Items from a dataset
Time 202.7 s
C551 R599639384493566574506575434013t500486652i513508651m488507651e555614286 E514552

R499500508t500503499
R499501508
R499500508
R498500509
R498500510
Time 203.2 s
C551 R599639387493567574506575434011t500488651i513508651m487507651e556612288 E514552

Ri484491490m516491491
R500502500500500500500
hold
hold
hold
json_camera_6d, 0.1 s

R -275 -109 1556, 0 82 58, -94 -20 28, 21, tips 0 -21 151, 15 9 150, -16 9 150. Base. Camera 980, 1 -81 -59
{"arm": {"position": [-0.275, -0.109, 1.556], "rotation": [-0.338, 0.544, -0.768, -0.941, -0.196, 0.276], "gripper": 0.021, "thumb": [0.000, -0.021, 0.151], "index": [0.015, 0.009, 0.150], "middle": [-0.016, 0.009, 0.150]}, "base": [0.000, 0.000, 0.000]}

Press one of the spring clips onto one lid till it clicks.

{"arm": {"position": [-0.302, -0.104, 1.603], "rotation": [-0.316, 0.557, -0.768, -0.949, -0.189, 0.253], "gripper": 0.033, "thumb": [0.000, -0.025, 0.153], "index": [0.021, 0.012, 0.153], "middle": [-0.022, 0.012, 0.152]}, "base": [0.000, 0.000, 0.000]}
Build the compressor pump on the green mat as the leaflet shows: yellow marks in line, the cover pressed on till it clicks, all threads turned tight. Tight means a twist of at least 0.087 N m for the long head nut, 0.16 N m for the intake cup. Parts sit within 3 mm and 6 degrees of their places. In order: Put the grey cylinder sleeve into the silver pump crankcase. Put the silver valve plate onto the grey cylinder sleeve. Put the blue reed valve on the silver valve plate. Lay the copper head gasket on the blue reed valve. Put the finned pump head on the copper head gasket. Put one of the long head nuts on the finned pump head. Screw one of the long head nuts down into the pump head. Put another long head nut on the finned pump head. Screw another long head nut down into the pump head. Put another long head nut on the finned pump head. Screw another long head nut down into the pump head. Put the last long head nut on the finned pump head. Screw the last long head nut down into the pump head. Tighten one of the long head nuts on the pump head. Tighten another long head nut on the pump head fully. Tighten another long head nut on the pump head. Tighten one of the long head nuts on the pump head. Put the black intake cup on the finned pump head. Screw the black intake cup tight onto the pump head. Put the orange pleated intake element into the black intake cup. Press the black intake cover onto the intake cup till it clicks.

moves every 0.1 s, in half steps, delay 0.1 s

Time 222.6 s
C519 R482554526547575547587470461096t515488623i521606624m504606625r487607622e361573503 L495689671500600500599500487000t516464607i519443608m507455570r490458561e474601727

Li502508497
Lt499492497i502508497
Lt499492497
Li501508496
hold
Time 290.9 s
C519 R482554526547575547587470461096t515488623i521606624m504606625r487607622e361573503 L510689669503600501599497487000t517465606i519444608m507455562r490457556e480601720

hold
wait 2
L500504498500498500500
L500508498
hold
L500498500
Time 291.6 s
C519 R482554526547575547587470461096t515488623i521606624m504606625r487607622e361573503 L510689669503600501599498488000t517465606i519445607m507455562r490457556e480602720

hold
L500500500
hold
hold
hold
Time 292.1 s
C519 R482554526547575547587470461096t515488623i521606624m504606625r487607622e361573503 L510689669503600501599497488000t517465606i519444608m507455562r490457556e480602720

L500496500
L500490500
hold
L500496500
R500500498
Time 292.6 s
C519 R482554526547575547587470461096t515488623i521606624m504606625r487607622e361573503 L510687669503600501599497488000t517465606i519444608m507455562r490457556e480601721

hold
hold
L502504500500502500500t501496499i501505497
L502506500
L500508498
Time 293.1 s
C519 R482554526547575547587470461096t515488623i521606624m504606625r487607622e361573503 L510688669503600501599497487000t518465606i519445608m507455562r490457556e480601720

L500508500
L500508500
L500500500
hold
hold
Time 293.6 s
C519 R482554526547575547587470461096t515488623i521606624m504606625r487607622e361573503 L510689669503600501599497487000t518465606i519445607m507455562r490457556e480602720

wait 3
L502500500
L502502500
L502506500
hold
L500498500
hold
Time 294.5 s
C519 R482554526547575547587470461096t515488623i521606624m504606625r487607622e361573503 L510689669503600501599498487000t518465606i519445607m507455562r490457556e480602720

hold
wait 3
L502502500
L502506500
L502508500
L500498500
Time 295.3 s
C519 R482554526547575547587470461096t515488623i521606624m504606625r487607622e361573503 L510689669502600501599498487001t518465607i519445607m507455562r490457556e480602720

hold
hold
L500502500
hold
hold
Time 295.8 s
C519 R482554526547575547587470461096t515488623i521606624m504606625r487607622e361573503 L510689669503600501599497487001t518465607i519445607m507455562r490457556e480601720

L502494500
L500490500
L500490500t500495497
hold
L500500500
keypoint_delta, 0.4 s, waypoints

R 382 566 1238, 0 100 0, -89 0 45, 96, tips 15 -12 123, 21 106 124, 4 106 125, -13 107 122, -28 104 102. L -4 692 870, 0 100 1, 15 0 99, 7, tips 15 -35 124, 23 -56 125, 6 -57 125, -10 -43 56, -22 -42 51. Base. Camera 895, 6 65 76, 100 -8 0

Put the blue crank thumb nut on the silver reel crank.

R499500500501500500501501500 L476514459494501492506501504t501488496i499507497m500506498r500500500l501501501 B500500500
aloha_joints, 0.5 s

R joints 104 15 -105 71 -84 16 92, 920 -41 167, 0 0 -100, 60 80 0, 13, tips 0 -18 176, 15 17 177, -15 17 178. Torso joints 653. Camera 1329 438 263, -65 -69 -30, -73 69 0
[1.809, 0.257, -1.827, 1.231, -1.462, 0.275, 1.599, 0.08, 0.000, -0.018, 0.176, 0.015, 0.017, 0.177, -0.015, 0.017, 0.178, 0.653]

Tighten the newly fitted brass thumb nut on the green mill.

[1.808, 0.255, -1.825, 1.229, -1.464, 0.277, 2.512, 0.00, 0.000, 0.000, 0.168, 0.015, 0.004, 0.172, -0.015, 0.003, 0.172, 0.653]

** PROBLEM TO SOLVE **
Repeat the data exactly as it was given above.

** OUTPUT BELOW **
Time 202.7 s
C551 R599639384493566574506575434013t500486652i513508651m488507651e555614286 E514552

R499500508t500503499
R499501508
R499500508
R498500509
R498500510
Time 203.2 s
C551 R599639387493567574506575434011t500488651i513508651m487507651e556612288 E514552

Ri484491490m516491491
R500502500500500500500
hold
hold
hold
json_camera_6d, 0.1 s

R -275 -109 1556, 0 82 58, -94 -20 28, 21, tips 0 -21 151, 15 9 150, -16 9 150. Base. Camera 980, 1 -81 -59
{"arm": {"position": [-0.275, -0.109, 1.556], "rotation": [-0.338, 0.544, -0.768, -0.941, -0.196, 0.276], "gripper": 0.021, "thumb": [0.000, -0.021, 0.151], "index": [0.015, 0.009, 0.150], "middle": [-0.016, 0.009, 0.150]}, "base": [0.000, 0.000, 0.000]}

Press one of the spring clips onto one lid till it clicks.

{"arm": {"position": [-0.302, -0.104, 1.603], "rotation": [-0.316, 0.557, -0.768, -0.949, -0.189, 0.253], "gripper": 0.033, "thumb": [0.000, -0.025, 0.153], "index": [0.021, 0.012, 0.153], "middle": [-0.022, 0.012, 0.152]}, "base": [0.000, 0.000, 0.000]}
Build the compressor pump on the green mat as the leaflet shows: yellow marks in line, the cover pressed on till it clicks, all threads turned tight. Tight means a twist of at least 0.087 N m for the long head nut, 0.16 N m for the intake cup. Parts sit within 3 mm and 6 degrees of their places. In order: Put the grey cylinder sleeve into the silver pump crankcase. Put the silver valve plate onto the grey cylinder sleeve. Put the blue reed valve on the silver valve plate. Lay the copper head gasket on the blue reed valve. Put the finned pump head on the copper head gasket. Put one of the long head nuts on the finned pump head. Screw one of the long head nuts down into the pump head. Put another long head nut on the finned pump head. Screw another long head nut down into the pump head. Put another long head nut on the finned pump head. Screw another long head nut down into the pump head. Put the last long head nut on the finned pump head. Screw the last long head nut down into the pump head. Tighten one of the long head nuts on the pump head. Tighten another long head nut on the pump head fully. Tighten another long head nut on the pump head. Tighten one of the long head nuts on the pump head. Put the black intake cup on the finned pump head. Screw the black intake cup tight onto the pump head. Put the orange pleated intake element into the black intake cup. Press the black intake cover onto the intake cup till it clicks.

moves every 0.1 s, in half steps, delay 0.1 s

Time 222.6 s
C519 R482554526547575547587470461096t515488623i521606624m504606625r487607622e361573503 L495689671500600500599500487000t516464607i519443608m507455570r490458561e474601727

Li502508497
Lt499492497i502508497
Lt499492497
Li501508496
hold
Time 290.9 s
C519 R482554526547575547587470461096t515488623i521606624m504606625r487607622e361573503 L510689669503600501599497487000t517465606i519444608m507455562r490457556e480601720

hold
wait 2
L500504498500498500500
L500508498
hold
L500498500
Time 291.6 s
C519 R482554526547575547587470461096t515488623i521606624m504606625r487607622e361573503 L510689669503600501599498488000t517465606i519445607m507455562r490457556e480602720

hold
L500500500
hold
hold
hold
Time 292.1 s
C519 R482554526547575547587470461096t515488623i521606624m504606625r487607622e361573503 L510689669503600501599497488000t517465606i519444608m507455562r490457556e480602720

L500496500
L500490500
hold
L500496500
R500500498
Time 292.6 s
C519 R482554526547575547587470461096t515488623i521606624m504606625r487607622e361573503 L510687669503600501599497488000t517465606i519444608m507455562r490457556e480601721

hold
hold
L502504500500502500500t501496499i501505497
L502506500
L500508498
Time 293.1 s
C519 R482554526547575547587470461096t515488623i521606624m504606625r487607622e361573503 L510688669503600501599497487000t518465606i519445608m507455562r490457556e480601720

L500508500
L500508500
L500500500
hold
hold
Time 293.6 s
C519 R482554526547575547587470461096t515488623i521606624m504606625r487607622e361573503 L510689669503600501599497487000t518465606i519445607m507455562r490457556e480602720

wait 3
L502500500
L502502500
L502506500
hold
L500498500
hold
Time 294.5 s
C519 R482554526547575547587470461096t515488623i521606624m504606625r487607622e361573503 L510689669503600501599498487000t518465606i519445607m507455562r490457556e480602720

hold
wait 3
L502502500
L502506500
L502508500
L500498500
Time 295.3 s
C519 R482554526547575547587470461096t515488623i521606624m504606625r487607622e361573503 L510689669502600501599498487001t518465607i519445607m507455562r490457556e480602720

hold
hold
L500502500
hold
hold
Time 295.8 s
C519 R482554526547575547587470461096t515488623i521606624m504606625r487607622e361573503 L510689669503600501599497487001t518465607i519445607m507455562r490457556e480601720

L502494500
L500490500
L500490500t500495497
hold
L500500500
keypoint_delta, 0.4 s, waypoints

R 382 566 1238, 0 100 0, -89 0 45, 96, tips 15 -12 123, 21 106 124, 4 106 125, -13 107 122, -28 104 102. L -4 692 870, 0 100 1, 15 0 99, 7, tips 15 -35 124, 23 -56 125, 6 -57 125, -10 -43 56, -22 -42 51. Base. Camera 895, 6 65 76, 100 -8 0

Put the blue crank thumb nut on the silver reel crank.

R499500500501500500501501500 L476514459494501492506501504t501488496i499507497m500506498r500500500l501501501 B500500500
aloha_joints, 0.5 s

R joints 104 15 -105 71 -84 16 92, 920 -41 167, 0 0 -100, 60 80 0, 13, tips 0 -18 176, 15 17 177, -15 17 178. Torso joints 653. Camera 1329 438 263, -65 -69 -30, -73 69 0
[1.809, 0.257, -1.827, 1.231, -1.462, 0.275, 1.599, 0.08, 0.000, -0.018, 0.176, 0.015, 0.017, 0.177, -0.015, 0.017, 0.178, 0.653]

Tighten the newly fitted brass thumb nut on the green mill.

[1.808, 0.255, -1.825, 1.229, -1.464, 0.277, 2.512, 0.00, 0.000, 0.000, 0.168, 0.015, 0.004, 0.172, -0.015, 0.003, 0.172, 0.653]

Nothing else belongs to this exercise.